What follows from hence? Not only that she was in bondage and brought forth bondmen, but that this Covenant is so too, whereof the bondwoman was a type. For Jerusalem is adjacent to the mountain of the same name with the bondwoman, and in this mountain the Covenant was delivered. Now where is the type of Sarah?

"But Jerusalem that is Above is free."
Those therefore, who are born of her are not bondmen. Thus the type of the Jerusalem below was Hagar, as is plain from the mountain being so called; but of that which is above is the Church. Nevertheless he is not content with these types, but adds the testimony of Isaiah to what he has spoken. Having said that Jerusalem which is Above is our Mother, and having given that name to the Church, he cites the suffrage of the Prophet in his favor, "Rejoice, thou barren that bearest not, break forth and cry, thou that travailest not, for more are the children of the desolate than of her which has the husband. (Isaiah 54:1)

Who is this who before was barren, and desolate? Clearly it is the Church of the Gentiles, that was before deprived of the knowledge of God?
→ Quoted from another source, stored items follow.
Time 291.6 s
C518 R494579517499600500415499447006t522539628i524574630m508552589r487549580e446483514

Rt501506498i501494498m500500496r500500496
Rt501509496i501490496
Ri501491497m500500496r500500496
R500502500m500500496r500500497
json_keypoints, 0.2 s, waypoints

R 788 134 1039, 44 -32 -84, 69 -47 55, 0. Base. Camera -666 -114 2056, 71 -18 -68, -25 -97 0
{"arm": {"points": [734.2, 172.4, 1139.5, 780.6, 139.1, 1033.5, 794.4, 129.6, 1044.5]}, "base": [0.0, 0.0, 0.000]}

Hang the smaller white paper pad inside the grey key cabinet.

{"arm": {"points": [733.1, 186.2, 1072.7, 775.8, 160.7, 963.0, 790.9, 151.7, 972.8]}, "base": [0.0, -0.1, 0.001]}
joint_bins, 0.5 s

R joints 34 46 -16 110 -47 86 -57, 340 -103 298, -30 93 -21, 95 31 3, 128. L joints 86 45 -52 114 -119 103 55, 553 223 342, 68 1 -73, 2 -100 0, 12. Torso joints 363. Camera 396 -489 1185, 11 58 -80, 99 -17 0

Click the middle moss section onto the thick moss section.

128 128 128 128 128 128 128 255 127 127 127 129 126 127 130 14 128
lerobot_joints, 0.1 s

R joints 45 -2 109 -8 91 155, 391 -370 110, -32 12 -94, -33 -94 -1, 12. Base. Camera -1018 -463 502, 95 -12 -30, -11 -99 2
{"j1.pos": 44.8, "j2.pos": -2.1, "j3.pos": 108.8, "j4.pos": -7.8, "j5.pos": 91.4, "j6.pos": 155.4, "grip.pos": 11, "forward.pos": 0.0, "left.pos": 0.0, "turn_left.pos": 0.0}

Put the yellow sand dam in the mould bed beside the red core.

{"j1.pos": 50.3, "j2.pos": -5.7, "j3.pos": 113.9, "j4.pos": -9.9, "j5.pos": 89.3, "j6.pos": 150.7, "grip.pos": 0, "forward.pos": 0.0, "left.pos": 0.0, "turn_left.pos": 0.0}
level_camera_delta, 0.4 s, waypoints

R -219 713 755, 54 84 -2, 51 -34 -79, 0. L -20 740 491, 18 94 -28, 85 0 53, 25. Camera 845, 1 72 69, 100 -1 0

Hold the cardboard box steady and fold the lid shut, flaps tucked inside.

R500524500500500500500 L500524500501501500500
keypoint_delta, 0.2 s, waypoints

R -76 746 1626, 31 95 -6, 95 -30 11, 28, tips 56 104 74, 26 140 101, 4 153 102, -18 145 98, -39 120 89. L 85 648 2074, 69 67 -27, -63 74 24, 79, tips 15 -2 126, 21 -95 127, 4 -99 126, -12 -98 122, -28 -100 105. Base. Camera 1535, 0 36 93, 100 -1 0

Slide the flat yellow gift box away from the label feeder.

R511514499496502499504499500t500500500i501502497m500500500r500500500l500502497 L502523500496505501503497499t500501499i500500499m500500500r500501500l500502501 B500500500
Who, she which has the husband? plainly the Synagogue. Yet the barren woman surpassed her in the number of her children, for the other embraces one nation, but the children of the Church have filled the country of the Greeks and of the Barbarians, the earth and sea, the whole habitable world. Observe how Sarah by acts, and the Prophet by words, have described the events about to befal us. Observe too, that he whom Isaiah called barren, Paul has proved to have many children, which also happened typically in the case of Sarah. For she too, although barren, became the mother of a numerous progeny. This however does not suffice Paul, but he carefully follows out the mode whereby the barren woman became a mother, that in this particular likewise the type might harmonize with the Truth.

- St. John Chrysostom, Homily On Galatians 4:24-27.